BEA: 2Q2010 Economy Slows

The Bureau of Economic Analysis has released its preliminary estimate of GDP growth from the first quarter of 2010 through the end of the second quarter and revised estimates of GDP growth from 2007 through the first quarter of 2010:

Real gross domestic product — the output of goods and services produced by labor and property located in the United States — increased at an annual rate of 2.4 percent in the second quarter of 2010, (that is, from the first quarter to the second quarter), according to the “advance” estimate released by the
Bureau of Economic Analysis. In the first quarter, real GDP increased 3.7 percent.

The Bureau emphasized that the second-quarter advance estimate released today is based on source data that are incomplete or subject to further revision by the source agency (see the box on page 3). The “second” estimate for the second quarter, based on more complete data, will be released on August 27, 2010.

[…]

The increase in real GDP in the second quarter primarily reflected positive contributions from nonresidential fixed investment, exports, personal consumption expenditures, private inventory investment, federal government spending, and residential fixed investment. Imports, which are a subtraction in the calculation of GDP, increased.

The deceleration in real GDP in the second quarter primarily reflected an acceleration in imports and a deceleration in private inventory investment that were partly offset by an upturn in residential fixed investment, an acceleration in nonresidential fixed investment, an upturn in state and local government spending, and an acceleration in federal government spending.

Calculated Risk has a table of the revised estimates of historic GDP growth.

Nearly everything is slowing except government expenditures which the CBO reminded us this week is unsustainable.

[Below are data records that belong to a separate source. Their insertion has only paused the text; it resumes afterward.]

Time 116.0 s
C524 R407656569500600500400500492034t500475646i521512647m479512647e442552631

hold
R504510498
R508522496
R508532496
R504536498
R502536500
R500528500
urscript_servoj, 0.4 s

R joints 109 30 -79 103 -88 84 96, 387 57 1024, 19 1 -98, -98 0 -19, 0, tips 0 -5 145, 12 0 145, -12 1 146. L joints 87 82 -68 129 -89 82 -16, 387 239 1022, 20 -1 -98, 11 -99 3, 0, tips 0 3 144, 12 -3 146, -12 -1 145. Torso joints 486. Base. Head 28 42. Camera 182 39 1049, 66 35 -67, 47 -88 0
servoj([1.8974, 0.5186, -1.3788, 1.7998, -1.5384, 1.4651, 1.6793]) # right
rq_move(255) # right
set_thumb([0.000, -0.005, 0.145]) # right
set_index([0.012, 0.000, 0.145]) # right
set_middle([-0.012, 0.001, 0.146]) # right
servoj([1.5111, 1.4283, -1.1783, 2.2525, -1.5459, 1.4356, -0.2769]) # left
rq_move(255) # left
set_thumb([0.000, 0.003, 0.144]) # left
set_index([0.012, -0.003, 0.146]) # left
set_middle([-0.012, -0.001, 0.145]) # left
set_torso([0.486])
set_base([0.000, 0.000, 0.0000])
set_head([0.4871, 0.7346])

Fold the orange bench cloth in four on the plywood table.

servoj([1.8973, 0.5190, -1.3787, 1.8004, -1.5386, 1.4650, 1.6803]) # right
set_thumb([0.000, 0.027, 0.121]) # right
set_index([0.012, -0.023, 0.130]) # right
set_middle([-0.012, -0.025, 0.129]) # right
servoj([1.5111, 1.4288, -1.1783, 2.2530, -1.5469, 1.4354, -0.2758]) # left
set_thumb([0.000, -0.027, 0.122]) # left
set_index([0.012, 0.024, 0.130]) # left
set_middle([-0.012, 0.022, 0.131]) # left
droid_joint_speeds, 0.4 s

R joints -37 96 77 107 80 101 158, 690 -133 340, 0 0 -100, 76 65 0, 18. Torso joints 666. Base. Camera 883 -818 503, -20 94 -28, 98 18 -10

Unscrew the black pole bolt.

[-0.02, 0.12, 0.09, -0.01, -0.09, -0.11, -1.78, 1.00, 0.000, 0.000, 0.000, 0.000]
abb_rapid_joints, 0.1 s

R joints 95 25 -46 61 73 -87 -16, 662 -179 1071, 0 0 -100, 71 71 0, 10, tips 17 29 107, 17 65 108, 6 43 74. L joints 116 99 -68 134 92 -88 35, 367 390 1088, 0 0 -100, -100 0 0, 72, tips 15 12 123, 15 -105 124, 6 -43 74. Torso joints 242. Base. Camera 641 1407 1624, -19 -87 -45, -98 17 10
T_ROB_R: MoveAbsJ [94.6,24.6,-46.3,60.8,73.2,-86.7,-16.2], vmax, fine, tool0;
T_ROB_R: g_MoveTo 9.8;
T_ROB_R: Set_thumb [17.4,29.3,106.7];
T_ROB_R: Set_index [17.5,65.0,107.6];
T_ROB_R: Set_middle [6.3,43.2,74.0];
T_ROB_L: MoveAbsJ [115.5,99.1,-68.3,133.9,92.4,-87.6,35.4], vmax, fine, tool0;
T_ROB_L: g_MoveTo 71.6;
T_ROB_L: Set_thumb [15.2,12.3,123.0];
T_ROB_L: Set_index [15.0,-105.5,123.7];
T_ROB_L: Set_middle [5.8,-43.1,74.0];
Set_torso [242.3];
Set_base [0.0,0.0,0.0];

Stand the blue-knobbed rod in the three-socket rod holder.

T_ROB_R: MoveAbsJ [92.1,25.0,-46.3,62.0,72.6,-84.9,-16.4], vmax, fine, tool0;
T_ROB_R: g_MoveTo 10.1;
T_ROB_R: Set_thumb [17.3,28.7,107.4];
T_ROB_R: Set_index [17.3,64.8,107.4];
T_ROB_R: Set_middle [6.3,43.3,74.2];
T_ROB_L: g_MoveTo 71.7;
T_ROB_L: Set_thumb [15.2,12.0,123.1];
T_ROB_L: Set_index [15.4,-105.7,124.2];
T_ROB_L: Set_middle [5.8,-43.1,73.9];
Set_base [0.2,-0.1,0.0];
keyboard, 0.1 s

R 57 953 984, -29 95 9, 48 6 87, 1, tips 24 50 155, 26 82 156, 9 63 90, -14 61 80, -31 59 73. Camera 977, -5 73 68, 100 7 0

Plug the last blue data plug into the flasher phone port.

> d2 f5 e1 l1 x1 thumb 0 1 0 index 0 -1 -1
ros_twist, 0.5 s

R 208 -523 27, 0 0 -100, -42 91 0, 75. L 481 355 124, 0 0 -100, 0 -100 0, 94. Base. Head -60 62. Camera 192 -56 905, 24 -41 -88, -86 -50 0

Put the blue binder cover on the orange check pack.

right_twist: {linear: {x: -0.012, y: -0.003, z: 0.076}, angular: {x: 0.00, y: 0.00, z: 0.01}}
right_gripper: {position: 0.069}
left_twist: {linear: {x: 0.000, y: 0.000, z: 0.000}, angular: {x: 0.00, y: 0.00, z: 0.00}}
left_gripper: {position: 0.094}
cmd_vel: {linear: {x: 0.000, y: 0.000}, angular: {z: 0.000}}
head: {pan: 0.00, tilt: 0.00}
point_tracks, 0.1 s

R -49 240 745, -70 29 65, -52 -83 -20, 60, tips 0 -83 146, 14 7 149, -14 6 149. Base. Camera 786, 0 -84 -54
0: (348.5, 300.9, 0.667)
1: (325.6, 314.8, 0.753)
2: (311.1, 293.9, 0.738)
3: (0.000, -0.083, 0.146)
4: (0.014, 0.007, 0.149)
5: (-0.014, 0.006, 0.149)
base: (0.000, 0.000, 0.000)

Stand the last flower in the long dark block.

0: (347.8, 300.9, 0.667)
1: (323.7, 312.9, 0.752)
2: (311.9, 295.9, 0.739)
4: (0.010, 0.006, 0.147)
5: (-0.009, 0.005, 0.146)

In the fullness of time I anticipate the fourth quarter of 2009 and the first quarter of 2010 to be revised downwards. It continues to be puzzling to me how we’ll see a 3%+ growth in GDP through 2010 as the Federal Reserve has recently predicted with both the trend and the revisions in GDP estimates going the wrong way.

Update

I wonder when somebody is going to figure out how much effect real increases in oil prices over the last couple of years have had on the flagging economy.

2 comments… add one
  • steve Link

    What to make of this from Floyd Norris?

    “1. The private sector is investing at a rapid rate. This is the third consecutive quarter in which real private investment rose at an annual rate of over 25 percent. The second quarter number was 23.9 percent over the figure for the same quarter of 2009. The last time that figure rose as rapidly was in 1984, in the midst of a very strong recovery.

    2. A measure of actual spending by Americans — real net final sales to final purchasers — cuts through the effect of imports and exports and of inventory changes. That shows a quarterly rise of 4.1 percent at an annual rate, the best quarter since 2006.”

    http://norris.blogs.nytimes.com/2010/07/30/the-lonely-bull/

    Steve

  • What to make of it? Wait and see, I think.

    The first item is probably related to how investment is calculated. I believe that what he’s saying is that individuals and companies are saving, paying down debt, and rebuilding their balance sheets.

    The second item sounds suspicious to me. Companies have stopped restocking inventories. That doesn’t sound like a boom in retail sales to me.